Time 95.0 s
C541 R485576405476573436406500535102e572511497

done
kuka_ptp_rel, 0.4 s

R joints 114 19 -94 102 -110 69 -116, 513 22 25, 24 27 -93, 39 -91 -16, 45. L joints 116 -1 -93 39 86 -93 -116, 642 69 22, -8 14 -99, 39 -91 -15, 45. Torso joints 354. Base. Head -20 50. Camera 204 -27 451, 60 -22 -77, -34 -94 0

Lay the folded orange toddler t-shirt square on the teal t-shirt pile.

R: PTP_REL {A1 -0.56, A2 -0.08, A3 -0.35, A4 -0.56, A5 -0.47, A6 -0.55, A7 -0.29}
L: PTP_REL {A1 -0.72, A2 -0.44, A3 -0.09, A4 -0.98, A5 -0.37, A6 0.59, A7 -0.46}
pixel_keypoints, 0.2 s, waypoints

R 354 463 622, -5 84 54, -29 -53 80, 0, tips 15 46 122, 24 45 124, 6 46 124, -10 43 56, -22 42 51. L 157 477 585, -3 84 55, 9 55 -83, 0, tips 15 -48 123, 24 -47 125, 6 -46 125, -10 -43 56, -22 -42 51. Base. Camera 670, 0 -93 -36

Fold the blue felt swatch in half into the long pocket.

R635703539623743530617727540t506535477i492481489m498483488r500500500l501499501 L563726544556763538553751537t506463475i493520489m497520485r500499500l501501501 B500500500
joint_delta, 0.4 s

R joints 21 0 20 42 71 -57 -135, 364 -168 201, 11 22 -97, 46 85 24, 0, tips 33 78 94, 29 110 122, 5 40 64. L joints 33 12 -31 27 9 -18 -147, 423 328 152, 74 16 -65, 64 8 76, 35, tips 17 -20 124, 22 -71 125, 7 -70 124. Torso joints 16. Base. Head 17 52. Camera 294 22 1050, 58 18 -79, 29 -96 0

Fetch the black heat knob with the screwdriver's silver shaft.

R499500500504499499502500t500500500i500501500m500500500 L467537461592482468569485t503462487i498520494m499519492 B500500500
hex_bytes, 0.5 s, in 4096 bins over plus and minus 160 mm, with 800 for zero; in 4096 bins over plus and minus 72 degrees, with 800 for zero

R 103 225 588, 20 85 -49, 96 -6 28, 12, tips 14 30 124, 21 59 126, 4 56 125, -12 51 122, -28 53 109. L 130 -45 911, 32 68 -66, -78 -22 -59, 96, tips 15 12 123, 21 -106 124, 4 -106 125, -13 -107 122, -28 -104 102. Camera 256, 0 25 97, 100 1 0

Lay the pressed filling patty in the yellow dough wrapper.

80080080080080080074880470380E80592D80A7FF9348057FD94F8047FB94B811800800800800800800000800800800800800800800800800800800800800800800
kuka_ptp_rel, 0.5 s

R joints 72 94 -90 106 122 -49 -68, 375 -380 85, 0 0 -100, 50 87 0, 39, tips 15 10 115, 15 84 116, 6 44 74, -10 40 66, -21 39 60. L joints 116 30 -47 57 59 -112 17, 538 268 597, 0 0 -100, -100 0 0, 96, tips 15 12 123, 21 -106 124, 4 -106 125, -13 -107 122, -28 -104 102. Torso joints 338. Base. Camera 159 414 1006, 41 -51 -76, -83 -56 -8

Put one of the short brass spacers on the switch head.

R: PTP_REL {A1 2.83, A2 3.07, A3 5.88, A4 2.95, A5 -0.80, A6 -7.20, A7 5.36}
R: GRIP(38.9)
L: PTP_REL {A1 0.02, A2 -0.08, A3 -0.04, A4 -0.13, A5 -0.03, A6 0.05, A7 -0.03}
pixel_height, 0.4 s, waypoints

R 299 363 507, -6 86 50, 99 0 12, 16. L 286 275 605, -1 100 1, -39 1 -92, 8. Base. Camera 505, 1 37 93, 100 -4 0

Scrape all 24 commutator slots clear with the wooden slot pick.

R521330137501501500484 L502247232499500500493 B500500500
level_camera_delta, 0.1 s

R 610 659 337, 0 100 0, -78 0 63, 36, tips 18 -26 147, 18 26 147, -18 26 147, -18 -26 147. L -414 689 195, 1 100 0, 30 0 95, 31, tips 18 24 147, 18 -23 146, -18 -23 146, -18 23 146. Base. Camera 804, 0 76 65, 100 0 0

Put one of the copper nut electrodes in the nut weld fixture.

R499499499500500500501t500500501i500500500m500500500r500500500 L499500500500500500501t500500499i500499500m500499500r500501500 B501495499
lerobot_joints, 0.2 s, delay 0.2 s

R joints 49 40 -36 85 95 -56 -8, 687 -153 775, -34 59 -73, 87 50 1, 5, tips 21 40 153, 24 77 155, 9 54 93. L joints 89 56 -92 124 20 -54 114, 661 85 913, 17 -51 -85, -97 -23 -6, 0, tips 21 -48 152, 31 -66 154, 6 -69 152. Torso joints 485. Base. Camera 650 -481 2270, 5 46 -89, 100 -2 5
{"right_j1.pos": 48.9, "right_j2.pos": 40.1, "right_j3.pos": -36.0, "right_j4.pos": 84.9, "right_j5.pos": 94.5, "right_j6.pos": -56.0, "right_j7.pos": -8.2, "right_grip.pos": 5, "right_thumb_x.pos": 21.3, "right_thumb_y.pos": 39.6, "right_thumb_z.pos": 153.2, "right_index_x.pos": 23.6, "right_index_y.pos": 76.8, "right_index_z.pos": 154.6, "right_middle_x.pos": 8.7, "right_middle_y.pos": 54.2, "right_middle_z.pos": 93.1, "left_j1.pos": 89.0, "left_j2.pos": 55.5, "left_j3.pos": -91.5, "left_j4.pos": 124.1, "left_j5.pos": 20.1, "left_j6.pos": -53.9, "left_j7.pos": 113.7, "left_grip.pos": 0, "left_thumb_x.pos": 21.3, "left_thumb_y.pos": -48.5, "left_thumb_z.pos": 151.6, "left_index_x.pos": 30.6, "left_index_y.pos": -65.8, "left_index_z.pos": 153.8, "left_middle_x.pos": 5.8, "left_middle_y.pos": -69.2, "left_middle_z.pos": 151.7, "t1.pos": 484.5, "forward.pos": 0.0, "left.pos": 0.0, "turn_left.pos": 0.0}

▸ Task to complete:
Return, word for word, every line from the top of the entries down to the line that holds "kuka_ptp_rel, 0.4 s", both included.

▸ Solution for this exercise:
Time 95.0 s
C541 R485576405476573436406500535102e572511497

done
kuka_ptp_rel, 0.4 s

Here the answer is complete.